Chloryl fluoride is the chemical compound with the formula ClO2F|auto=1. This compound is a gas boiling at −6 °C. It is commonly encountered as side-product in reactions of chlorine fluorides with oxygen sources. It is the acyl fluoride of chloric acid.

==Preparation==
ClO2F was first reported by Schmitz and Schumacher in 1942, who prepared it by the fluorination of ClO2. The compound is more conveniently prepared by reaction of sodium chlorate and chlorine trifluoride and purified by vacuum fractionation, i.e. selectively condensing this species separately from other products.
6 NaClO3 + 4 ClF3 → 6 ClO2F + 2 Cl2 + 3 O2 + 6 NaF

==Structure==
In contrast to O2F2, ClO2F is a pyramidal molecule as predicted by VSEPR. The differing structures reflects the greater tendency of chlorine to exist in positive oxidation states with oxygen and fluorine ligands.
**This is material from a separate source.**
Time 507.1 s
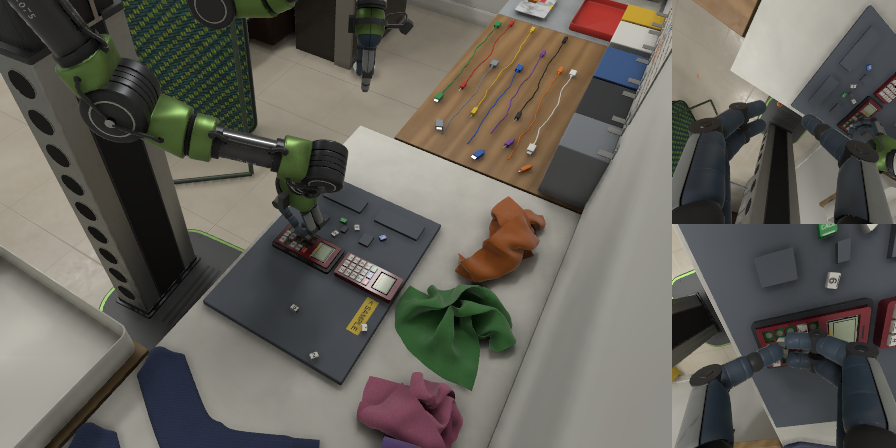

The related Cl-O-F compound perchloryl fluoride, ClO3F, is tetrahedral.
The related bromine compound bromyl fluoride (BrO2F) adopts the same structure as ClO2F, whereas iodyl fluoride (IO2F) forms a polymeric substance under standard conditions.

==Precautions==
Rocket fuel chemist John Drury Clark reported in his book Ignition! that chloryl fluoride "is indecently reactive, and the hardest to keep of all the CI-O-F compounds, since it apparently dissolves the protective metal fluoride coatings that make the storage of ClF3 comparatively simple."